While he was in New York, he said, “No surprise—you know
me
! I went back to B & N. I was looking at a book about Polanski.”

The name had slipped away from me. He reminded me Polanski was a film director—“very controversial.”

He said he finally bought the book and went outside. “But then, ten minutes later, I went back and said I’d
changed my mind and asked if I could have my money back. The cashier said, ‘Is there a reason why?’ I told her, ‘I just thought that I was ready for this, but I’m not.’ ”

I asked him if she seemed surprised by this.

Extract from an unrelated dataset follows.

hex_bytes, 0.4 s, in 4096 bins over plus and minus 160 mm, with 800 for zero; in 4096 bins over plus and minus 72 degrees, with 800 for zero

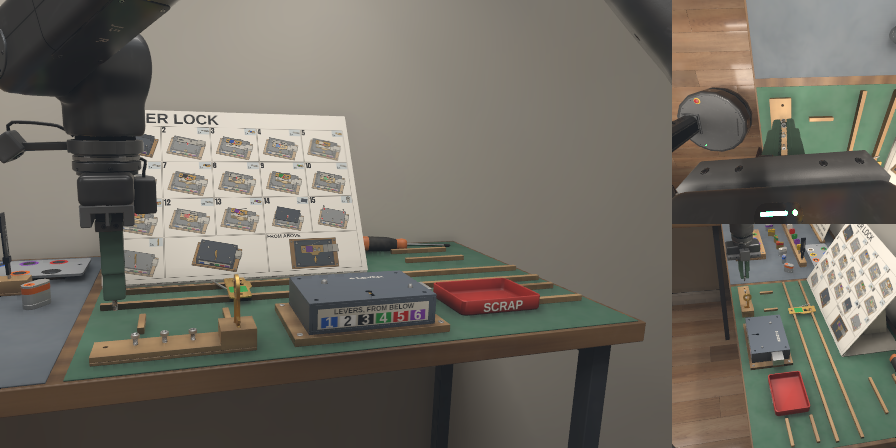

“No,” he said. “She was sincere. She looked at me with understanding eyes.”

He said he had to fill a form out to explain why he returned it.

“What did you write?”

“The same thing I said to the cashier.”

“You wrote that down?”

“Yes,” he said. “Why do you ask?”

“No reason.” I could not explain to him why it struck me as amusing that he’d written out an explanation that was quite so personal.…

October of his senior year: The headmaster told me he had no question in his mind as to whether Jeremy would graduate. It was time, he said, to start to think of colleges.

A month later, when parents ordinarily would travel with their children for meetings with admissions officers, or for formal interviews, one of the older teachers at the school offered to drive with Jeremy to several colleges in Massachusetts and New Hampshire. The counselor’s home was close to Boston, so he invited Jeremy to stay there with his family on some weeknights and extended weekends, which would make it easier to visit several campuses that were clustered in this area or only a short drive away.

But, in the end, after all his visits to New England colleges, he told me he’d decided that he wanted to be closer to his home. He settled on a college in one of the outer suburbs of New York, about an hour’s train ride from the Bronx. Strong letters of support from his teachers and headmaster and a successful interview proved to be decisive. In spite of his uneven grades, he was granted a financial package that included a large scholarship.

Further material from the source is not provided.